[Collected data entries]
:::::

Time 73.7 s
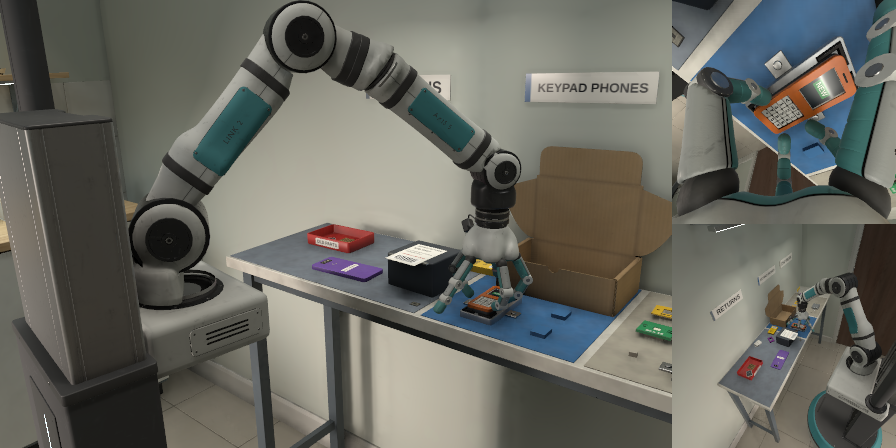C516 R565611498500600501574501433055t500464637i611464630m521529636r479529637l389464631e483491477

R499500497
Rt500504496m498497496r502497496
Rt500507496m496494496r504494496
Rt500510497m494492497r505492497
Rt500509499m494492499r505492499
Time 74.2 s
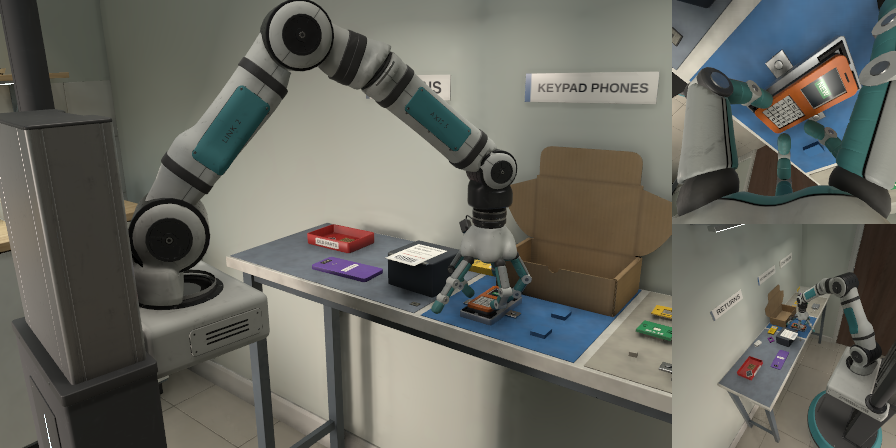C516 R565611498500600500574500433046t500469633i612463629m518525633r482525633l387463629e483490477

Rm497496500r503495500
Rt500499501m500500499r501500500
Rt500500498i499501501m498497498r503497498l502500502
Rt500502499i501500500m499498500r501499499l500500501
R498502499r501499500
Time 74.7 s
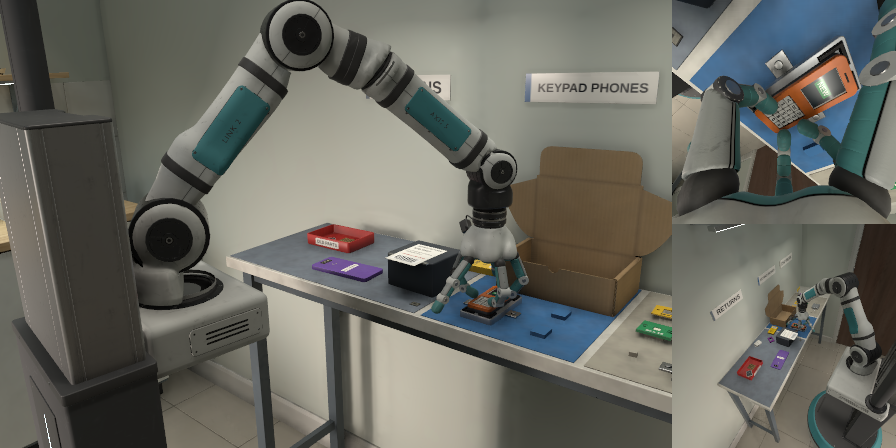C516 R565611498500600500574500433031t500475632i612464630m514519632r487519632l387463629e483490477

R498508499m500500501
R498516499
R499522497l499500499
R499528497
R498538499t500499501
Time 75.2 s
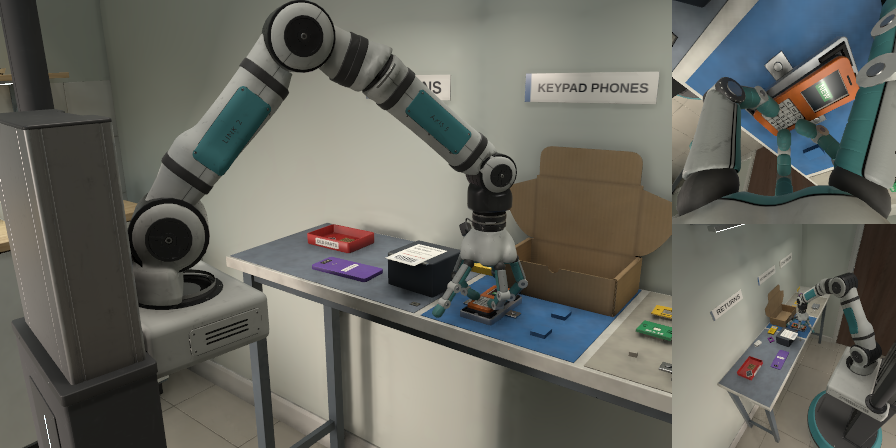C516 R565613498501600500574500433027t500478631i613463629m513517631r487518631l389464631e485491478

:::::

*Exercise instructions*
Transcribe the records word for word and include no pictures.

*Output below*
Time 73.7 s
C516 R565611498500600501574501433055t500464637i611464630m521529636r479529637l389464631e483491477

R499500497
Rt500504496m498497496r502497496
Rt500507496m496494496r504494496
Rt500510497m494492497r505492497
Rt500509499m494492499r505492499
Time 74.2 s
C516 R565611498500600500574500433046t500469633i612463629m518525633r482525633l387463629e483490477

Rm497496500r503495500
Rt500499501m500500499r501500500
Rt500500498i499501501m498497498r503497498l502500502
Rt500502499i501500500m499498500r501499499l500500501
R498502499r501499500
Time 74.7 s
C516 R565611498500600500574500433031t500475632i612464630m514519632r487519632l387463629e483490477

R498508499m500500501
R498516499
R499522497l499500499
R499528497
R498538499t500499501
Time 75.2 s
C516 R565613498501600500574500433027t500478631i613463629m513517631r487518631l389464631e485491478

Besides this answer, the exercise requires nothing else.